I set di indicatori individuati nel corso dell'incontro sono: popolazione residente per genere, popolazione per classi di età, popolazione immigrata per genere, popolazione minori immigrata e tasso di natalità, tasso di fertilità, tasso di natalità, indice di vecchiaia, indice di dipendenza minori, indice di dipendenza anziani, saldo naturale e saldo migratorio, numero di nuclei familiari, numero di componenti per nucleo,composizione dei nuclei familiari, livello di istruzione, contesto economico, tipologia di reddito, dislocazione delle unità produttive nel territorio e forza lavoro.

«La parità tra uomini e donne non è un obiettivo in sé – ha concluso l'assessore Lombardi - ma è una condizione necessaria per gli obiettivi generali di crescita, di occupazione e di coesione sociale. Una partecipazione delle donne al mercato del lavoro offre sia la garanzia di una loro indipendenza economica, sia un contributo fondamentale allo sviluppo economico. Una migliore conciliazione tra la vita privata e lavorativa, delle donne come degli uomini, è indispensabile per raggiungere una parità tra sessi».
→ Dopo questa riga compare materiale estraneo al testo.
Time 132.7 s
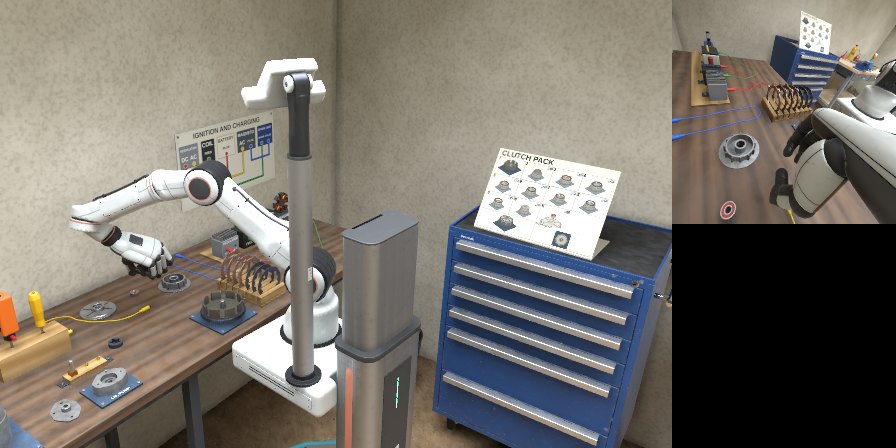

Inoltre, nel corso dell'incontro è emerso che nella società d'oggi non sempre vengono applicate le leggi per le pari opportunità come la legge 125/90, legge 215/92 e soprattutto la legge 53/2000. Quest'ultima permette alle aziende di "sostituire le donna in maternità senza nessun costo. Ma in Puglia solo un'azienda l'ha applicata". "Propongo – ha continuato l'assessore - di inviare alle aziende presenti sul territorio il testo della legge 53/2000".